Decisions to administer chemotherapy in breast cancer are usually formulated on baseline risk assessment and clinical judgement is often used to weigh the degree of benefit from chemotherapy against risk and adverse effects.  Traditionally, this is based on standard pathological parameters such as tumour size, grade, lymphovascular invasion, hormone receptor status, HER-2 status and patient age.  Some of these rather gross variables form the basis of prognostic tools such as Adjuvant! Online.  Several components of these parameters such as tumour grade may lack reproducibility.  Gene expression profiling may provide a more robust means of evaluating factors that predict for prognostic outcomes.  However, conventional gene expression profiling methods require high quality RNA in tissue and therefore are dependant upon fresh or snap frozen tumour tissue.  More recent developments in quantitative real-time polymerase chain reaction (QRT-PCR) allow some tests to be done on paraffin embedded tumour tissue sections.

There are two commercially available gene expression profiles.  Oncotype DX is a gene expression profile based on 21 genes, 16 cancer related genes and 5 reference genes.  The assay was developed as a context-specific assay for patients with oestrogen receptor positive with node negative disease treated with tamoxifen.  This was clinically validated by patients who participated in the National Surgical Adjuvant and Bowel Project NSABP B-14.  The results are expressed as a recurrence score (RS) that ranges from 0-100: low risk RS less than 18; intermediate risk RS ≥ 18 and <31; high risk ≥ 31.  The 21 gene assay RS has been validated by several single institution studies.  Application of the RS to patients who participated in the NSABP B-20 trial show significant increases in disease recurrence free survival with chemotherapy (CMF) over tamoxifen at 10 years in the high risk group compared to very small benefits in the low and intermediate risk groups. The 21 gene assay is being evaluated in a prospective trial called PACT-1 / TAILORx. 

The MammaPrint test is based on a 70 gene signature assay.  In this platform, fresh tissue needs to be collected at the time of surgery and cannot be run on paraffin embedded tissue.  The MammaPrint 70 gene signature assay divides patients into good signature and poor signature groups and has been compared to other prognostic scores such as lymph node positive versus lymph node negative status, St. Gallen criteria and the National Institute of Health (NIH) high versus low risk groups.    A study by TRANSBIG to validate the 70 gene signature profile showed that classification of these patients into low and high risk groups is possible with high separation capability.  The clinical validation of this retrospective analysis is being investigated in a large prospective trial called MINDACT. 

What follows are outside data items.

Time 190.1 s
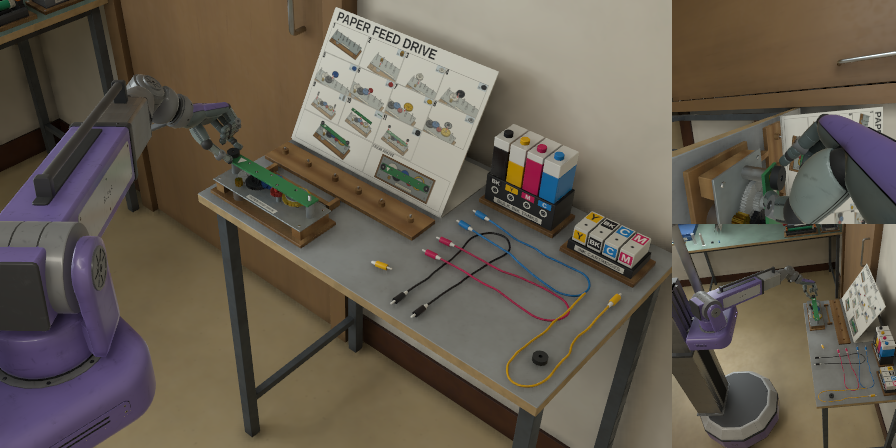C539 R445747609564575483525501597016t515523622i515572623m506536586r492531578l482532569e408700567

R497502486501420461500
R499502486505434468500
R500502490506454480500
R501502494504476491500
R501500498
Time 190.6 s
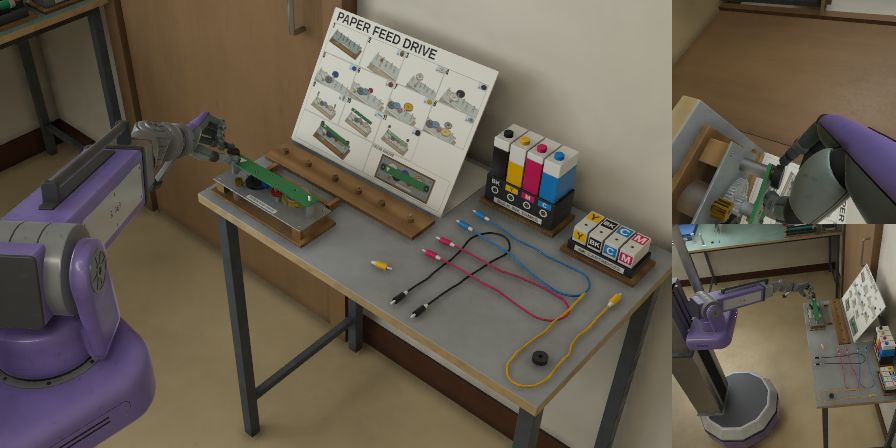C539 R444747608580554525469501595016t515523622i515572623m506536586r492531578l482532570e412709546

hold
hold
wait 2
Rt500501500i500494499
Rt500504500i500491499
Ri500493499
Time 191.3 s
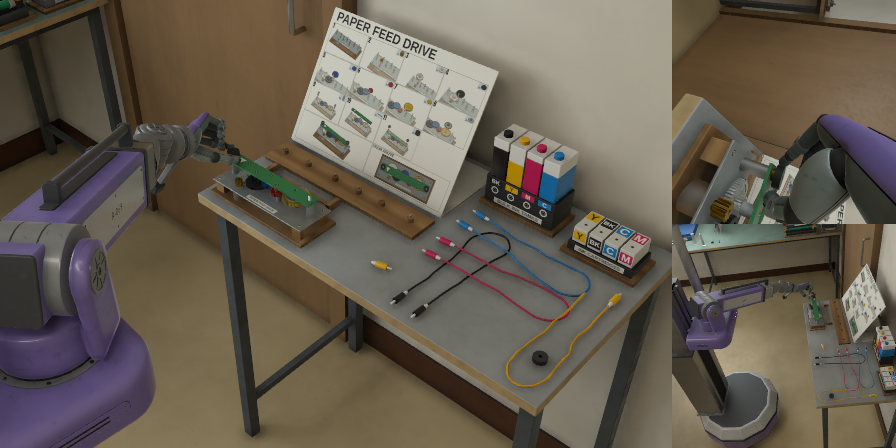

Whilst it would be ideal to have a more robust prospective validation of these gene expression profiling systems, patient demand may well determine the clinical applicability and acceptance of this approach by consensus and specialist physician groups.  MammaPrint and Oncotype DX are already available for clinical use in breast cancer and the future of using these predictive scores in decision making for adjuvant systemic therapy is extremely encouraging.  Currently, the most useful clinical application of gene expression profiling systems is in patients with borderline recommendations for chemotherapy versus not that may tilt the balance for offering or not accepting chemotherapy.  Potential developments to incorporate additional genes of pathologic variables and biomarkers into the existing gene profile platforms will make it very likely that the use of these tests for prognostic and predictive outcomes to individualize breast cancer treatment will become more commonplace in the future.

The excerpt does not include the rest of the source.